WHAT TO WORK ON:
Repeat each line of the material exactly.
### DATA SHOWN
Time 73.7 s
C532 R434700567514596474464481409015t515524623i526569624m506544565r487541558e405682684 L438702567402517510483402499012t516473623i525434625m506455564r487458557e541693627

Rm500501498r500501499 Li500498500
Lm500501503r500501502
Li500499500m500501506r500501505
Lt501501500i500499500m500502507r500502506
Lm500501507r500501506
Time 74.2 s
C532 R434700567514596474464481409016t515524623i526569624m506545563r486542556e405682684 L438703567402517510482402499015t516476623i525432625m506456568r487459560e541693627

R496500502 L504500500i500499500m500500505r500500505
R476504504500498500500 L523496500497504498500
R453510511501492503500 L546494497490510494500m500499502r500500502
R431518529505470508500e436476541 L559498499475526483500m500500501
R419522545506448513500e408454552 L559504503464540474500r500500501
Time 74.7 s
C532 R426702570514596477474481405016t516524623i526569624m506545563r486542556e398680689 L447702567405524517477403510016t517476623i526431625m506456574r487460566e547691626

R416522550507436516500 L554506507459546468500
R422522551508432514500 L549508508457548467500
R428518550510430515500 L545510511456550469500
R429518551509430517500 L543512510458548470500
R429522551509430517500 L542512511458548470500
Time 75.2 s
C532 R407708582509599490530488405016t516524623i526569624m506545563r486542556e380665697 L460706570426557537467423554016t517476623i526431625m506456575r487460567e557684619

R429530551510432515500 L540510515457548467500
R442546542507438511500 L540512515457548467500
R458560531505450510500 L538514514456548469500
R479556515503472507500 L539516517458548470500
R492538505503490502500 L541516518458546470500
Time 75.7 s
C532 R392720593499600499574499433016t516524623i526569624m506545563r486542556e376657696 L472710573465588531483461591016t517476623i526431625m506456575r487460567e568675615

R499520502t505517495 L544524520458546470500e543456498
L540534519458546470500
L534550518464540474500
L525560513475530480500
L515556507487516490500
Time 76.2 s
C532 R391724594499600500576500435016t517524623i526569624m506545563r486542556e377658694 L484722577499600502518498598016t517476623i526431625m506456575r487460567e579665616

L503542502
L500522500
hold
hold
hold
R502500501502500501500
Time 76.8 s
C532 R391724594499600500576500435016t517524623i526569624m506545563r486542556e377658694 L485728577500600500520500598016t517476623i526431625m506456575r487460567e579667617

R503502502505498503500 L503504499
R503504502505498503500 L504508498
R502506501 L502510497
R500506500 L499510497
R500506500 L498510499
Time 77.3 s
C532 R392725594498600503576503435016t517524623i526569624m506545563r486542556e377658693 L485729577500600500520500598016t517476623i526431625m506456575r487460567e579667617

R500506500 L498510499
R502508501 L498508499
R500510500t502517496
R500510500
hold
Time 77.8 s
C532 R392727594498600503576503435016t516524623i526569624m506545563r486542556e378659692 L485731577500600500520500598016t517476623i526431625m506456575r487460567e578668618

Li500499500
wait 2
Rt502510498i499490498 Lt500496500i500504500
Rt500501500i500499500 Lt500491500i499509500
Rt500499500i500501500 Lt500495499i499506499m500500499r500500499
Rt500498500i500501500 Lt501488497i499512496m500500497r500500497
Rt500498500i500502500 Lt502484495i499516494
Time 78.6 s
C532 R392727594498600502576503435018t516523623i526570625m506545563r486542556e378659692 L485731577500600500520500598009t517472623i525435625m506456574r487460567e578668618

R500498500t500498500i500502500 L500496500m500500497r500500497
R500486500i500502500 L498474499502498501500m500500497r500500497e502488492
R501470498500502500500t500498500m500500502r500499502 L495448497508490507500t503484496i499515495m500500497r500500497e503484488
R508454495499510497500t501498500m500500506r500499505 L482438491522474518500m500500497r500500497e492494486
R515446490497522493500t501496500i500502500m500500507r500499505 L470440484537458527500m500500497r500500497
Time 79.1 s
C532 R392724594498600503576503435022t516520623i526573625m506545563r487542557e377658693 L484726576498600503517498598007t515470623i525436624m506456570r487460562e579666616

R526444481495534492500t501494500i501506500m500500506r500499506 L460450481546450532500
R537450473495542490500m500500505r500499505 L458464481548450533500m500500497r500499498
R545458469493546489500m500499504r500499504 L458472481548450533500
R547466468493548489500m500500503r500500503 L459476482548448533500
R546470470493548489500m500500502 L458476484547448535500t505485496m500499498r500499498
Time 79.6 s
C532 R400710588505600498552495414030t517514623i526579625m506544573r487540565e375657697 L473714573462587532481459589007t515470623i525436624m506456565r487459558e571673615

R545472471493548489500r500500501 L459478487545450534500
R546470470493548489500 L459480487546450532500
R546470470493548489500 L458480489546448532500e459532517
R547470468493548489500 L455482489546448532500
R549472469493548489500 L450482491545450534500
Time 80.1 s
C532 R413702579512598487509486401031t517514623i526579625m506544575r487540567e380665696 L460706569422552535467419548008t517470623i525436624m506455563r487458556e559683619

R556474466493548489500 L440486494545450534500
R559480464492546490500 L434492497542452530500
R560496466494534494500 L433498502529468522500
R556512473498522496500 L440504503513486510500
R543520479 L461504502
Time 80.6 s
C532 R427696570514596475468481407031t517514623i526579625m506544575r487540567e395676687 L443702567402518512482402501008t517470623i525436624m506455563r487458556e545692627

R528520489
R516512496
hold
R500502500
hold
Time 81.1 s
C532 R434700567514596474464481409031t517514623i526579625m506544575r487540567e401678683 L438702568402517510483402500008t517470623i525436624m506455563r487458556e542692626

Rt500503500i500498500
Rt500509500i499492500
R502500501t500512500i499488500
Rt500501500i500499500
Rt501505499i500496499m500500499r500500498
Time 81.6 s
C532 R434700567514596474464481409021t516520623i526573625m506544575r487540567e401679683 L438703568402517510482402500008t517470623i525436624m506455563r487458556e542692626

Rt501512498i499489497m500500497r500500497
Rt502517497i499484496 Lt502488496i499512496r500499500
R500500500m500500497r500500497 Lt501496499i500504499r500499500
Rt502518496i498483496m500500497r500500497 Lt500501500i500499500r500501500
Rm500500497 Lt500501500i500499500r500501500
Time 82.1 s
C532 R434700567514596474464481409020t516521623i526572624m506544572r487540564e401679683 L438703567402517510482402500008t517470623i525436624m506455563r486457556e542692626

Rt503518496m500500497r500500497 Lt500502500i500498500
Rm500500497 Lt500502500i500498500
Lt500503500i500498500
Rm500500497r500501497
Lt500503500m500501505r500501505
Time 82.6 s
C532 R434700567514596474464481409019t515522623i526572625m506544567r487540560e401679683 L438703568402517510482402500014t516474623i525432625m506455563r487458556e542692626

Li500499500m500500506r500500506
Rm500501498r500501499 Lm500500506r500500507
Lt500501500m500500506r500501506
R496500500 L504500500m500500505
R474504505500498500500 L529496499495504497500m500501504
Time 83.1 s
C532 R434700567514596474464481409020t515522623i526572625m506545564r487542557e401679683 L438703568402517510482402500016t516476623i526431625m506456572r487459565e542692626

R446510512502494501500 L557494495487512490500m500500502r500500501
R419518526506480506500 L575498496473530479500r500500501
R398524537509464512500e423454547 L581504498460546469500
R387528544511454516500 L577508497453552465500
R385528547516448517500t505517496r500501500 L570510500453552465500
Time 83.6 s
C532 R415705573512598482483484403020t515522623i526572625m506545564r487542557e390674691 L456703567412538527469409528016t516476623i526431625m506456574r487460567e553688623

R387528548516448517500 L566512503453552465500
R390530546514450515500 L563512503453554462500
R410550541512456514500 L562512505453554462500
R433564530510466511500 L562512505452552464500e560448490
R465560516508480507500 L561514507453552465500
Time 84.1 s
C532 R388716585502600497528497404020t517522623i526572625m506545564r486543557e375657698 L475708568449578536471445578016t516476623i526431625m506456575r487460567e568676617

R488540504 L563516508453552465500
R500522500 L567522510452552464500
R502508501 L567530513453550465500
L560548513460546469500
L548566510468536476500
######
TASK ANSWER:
Time 73.7 s
C532 R434700567514596474464481409015t515524623i526569624m506544565r487541558e405682684 L438702567402517510483402499012t516473623i525434625m506455564r487458557e541693627

Rm500501498r500501499 Li500498500
Lm500501503r500501502
Li500499500m500501506r500501505
Lt501501500i500499500m500502507r500502506
Lm500501507r500501506
Time 74.2 s
C532 R434700567514596474464481409016t515524623i526569624m506545563r486542556e405682684 L438703567402517510482402499015t516476623i525432625m506456568r487459560e541693627

R496500502 L504500500i500499500m500500505r500500505
R476504504500498500500 L523496500497504498500
R453510511501492503500 L546494497490510494500m500499502r500500502
R431518529505470508500e436476541 L559498499475526483500m500500501
R419522545506448513500e408454552 L559504503464540474500r500500501
Time 74.7 s
C532 R426702570514596477474481405016t516524623i526569624m506545563r486542556e398680689 L447702567405524517477403510016t517476623i526431625m506456574r487460566e547691626

R416522550507436516500 L554506507459546468500
R422522551508432514500 L549508508457548467500
R428518550510430515500 L545510511456550469500
R429518551509430517500 L543512510458548470500
R429522551509430517500 L542512511458548470500
Time 75.2 s
C532 R407708582509599490530488405016t516524623i526569624m506545563r486542556e380665697 L460706570426557537467423554016t517476623i526431625m506456575r487460567e557684619

R429530551510432515500 L540510515457548467500
R442546542507438511500 L540512515457548467500
R458560531505450510500 L538514514456548469500
R479556515503472507500 L539516517458548470500
R492538505503490502500 L541516518458546470500
Time 75.7 s
C532 R392720593499600499574499433016t516524623i526569624m506545563r486542556e376657696 L472710573465588531483461591016t517476623i526431625m506456575r487460567e568675615

R499520502t505517495 L544524520458546470500e543456498
L540534519458546470500
L534550518464540474500
L525560513475530480500
L515556507487516490500
Time 76.2 s
C532 R391724594499600500576500435016t517524623i526569624m506545563r486542556e377658694 L484722577499600502518498598016t517476623i526431625m506456575r487460567e579665616

L503542502
L500522500
hold
hold
hold
R502500501502500501500
Time 76.8 s
C532 R391724594499600500576500435016t517524623i526569624m506545563r486542556e377658694 L485728577500600500520500598016t517476623i526431625m506456575r487460567e579667617

R503502502505498503500 L503504499
R503504502505498503500 L504508498
R502506501 L502510497
R500506500 L499510497
R500506500 L498510499
Time 77.3 s
C532 R392725594498600503576503435016t517524623i526569624m506545563r486542556e377658693 L485729577500600500520500598016t517476623i526431625m506456575r487460567e579667617

R500506500 L498510499
R502508501 L498508499
R500510500t502517496
R500510500
hold
Time 77.8 s
C532 R392727594498600503576503435016t516524623i526569624m506545563r486542556e378659692 L485731577500600500520500598016t517476623i526431625m506456575r487460567e578668618

Li500499500
wait 2
Rt502510498i499490498 Lt500496500i500504500
Rt500501500i500499500 Lt500491500i499509500
Rt500499500i500501500 Lt500495499i499506499m500500499r500500499
Rt500498500i500501500 Lt501488497i499512496m500500497r500500497
Rt500498500i500502500 Lt502484495i499516494
Time 78.6 s
C532 R392727594498600502576503435018t516523623i526570625m506545563r486542556e378659692 L485731577500600500520500598009t517472623i525435625m506456574r487460567e578668618

R500498500t500498500i500502500 L500496500m500500497r500500497
R500486500i500502500 L498474499502498501500m500500497r500500497e502488492
R501470498500502500500t500498500m500500502r500499502 L495448497508490507500t503484496i499515495m500500497r500500497e503484488
R508454495499510497500t501498500m500500506r500499505 L482438491522474518500m500500497r500500497e492494486
R515446490497522493500t501496500i500502500m500500507r500499505 L470440484537458527500m500500497r500500497
Time 79.1 s
C532 R392724594498600503576503435022t516520623i526573625m506545563r487542557e377658693 L484726576498600503517498598007t515470623i525436624m506456570r487460562e579666616

R526444481495534492500t501494500i501506500m500500506r500499506 L460450481546450532500
R537450473495542490500m500500505r500499505 L458464481548450533500m500500497r500499498
R545458469493546489500m500499504r500499504 L458472481548450533500
R547466468493548489500m500500503r500500503 L459476482548448533500
R546470470493548489500m500500502 L458476484547448535500t505485496m500499498r500499498
Time 79.6 s
C532 R400710588505600498552495414030t517514623i526579625m506544573r487540565e375657697 L473714573462587532481459589007t515470623i525436624m506456565r487459558e571673615

R545472471493548489500r500500501 L459478487545450534500
R546470470493548489500 L459480487546450532500
R546470470493548489500 L458480489546448532500e459532517
R547470468493548489500 L455482489546448532500
R549472469493548489500 L450482491545450534500
Time 80.1 s
C532 R413702579512598487509486401031t517514623i526579625m506544575r487540567e380665696 L460706569422552535467419548008t517470623i525436624m506455563r487458556e559683619

R556474466493548489500 L440486494545450534500
R559480464492546490500 L434492497542452530500
R560496466494534494500 L433498502529468522500
R556512473498522496500 L440504503513486510500
R543520479 L461504502
Time 80.6 s
C532 R427696570514596475468481407031t517514623i526579625m506544575r487540567e395676687 L443702567402518512482402501008t517470623i525436624m506455563r487458556e545692627

R528520489
R516512496
hold
R500502500
hold
Time 81.1 s
C532 R434700567514596474464481409031t517514623i526579625m506544575r487540567e401678683 L438702568402517510483402500008t517470623i525436624m506455563r487458556e542692626

Rt500503500i500498500
Rt500509500i499492500
R502500501t500512500i499488500
Rt500501500i500499500
Rt501505499i500496499m500500499r500500498
Time 81.6 s
C532 R434700567514596474464481409021t516520623i526573625m506544575r487540567e401679683 L438703568402517510482402500008t517470623i525436624m506455563r487458556e542692626

Rt501512498i499489497m500500497r500500497
Rt502517497i499484496 Lt502488496i499512496r500499500
R500500500m500500497r500500497 Lt501496499i500504499r500499500
Rt502518496i498483496m500500497r500500497 Lt500501500i500499500r500501500
Rm500500497 Lt500501500i500499500r500501500
Time 82.1 s
C532 R434700567514596474464481409020t516521623i526572624m506544572r487540564e401679683 L438703567402517510482402500008t517470623i525436624m506455563r486457556e542692626

Rt503518496m500500497r500500497 Lt500502500i500498500
Rm500500497 Lt500502500i500498500
Lt500503500i500498500
Rm500500497r500501497
Lt500503500m500501505r500501505
Time 82.6 s
C532 R434700567514596474464481409019t515522623i526572625m506544567r487540560e401679683 L438703568402517510482402500014t516474623i525432625m506455563r487458556e542692626

Li500499500m500500506r500500506
Rm500501498r500501499 Lm500500506r500500507
Lt500501500m500500506r500501506
R496500500 L504500500m500500505
R474504505500498500500 L529496499495504497500m500501504
Time 83.1 s
C532 R434700567514596474464481409020t515522623i526572625m506545564r487542557e401679683 L438703568402517510482402500016t516476623i526431625m506456572r487459565e542692626

R446510512502494501500 L557494495487512490500m500500502r500500501
R419518526506480506500 L575498496473530479500r500500501
R398524537509464512500e423454547 L581504498460546469500
R387528544511454516500 L577508497453552465500
R385528547516448517500t505517496r500501500 L570510500453552465500
Time 83.6 s
C532 R415705573512598482483484403020t515522623i526572625m506545564r487542557e390674691 L456703567412538527469409528016t516476623i526431625m506456574r487460567e553688623

R387528548516448517500 L566512503453552465500
R390530546514450515500 L563512503453554462500
R410550541512456514500 L562512505453554462500
R433564530510466511500 L562512505452552464500e560448490
R465560516508480507500 L561514507453552465500
Time 84.1 s
C532 R388716585502600497528497404020t517522623i526572625m506545564r486543557e375657698 L475708568449578536471445578016t516476623i526431625m506456575r487460567e568676617

R488540504 L563516508453552465500
R500522500 L567522510452552464500
R502508501 L567530513453550465500
L560548513460546469500
L548566510468536476500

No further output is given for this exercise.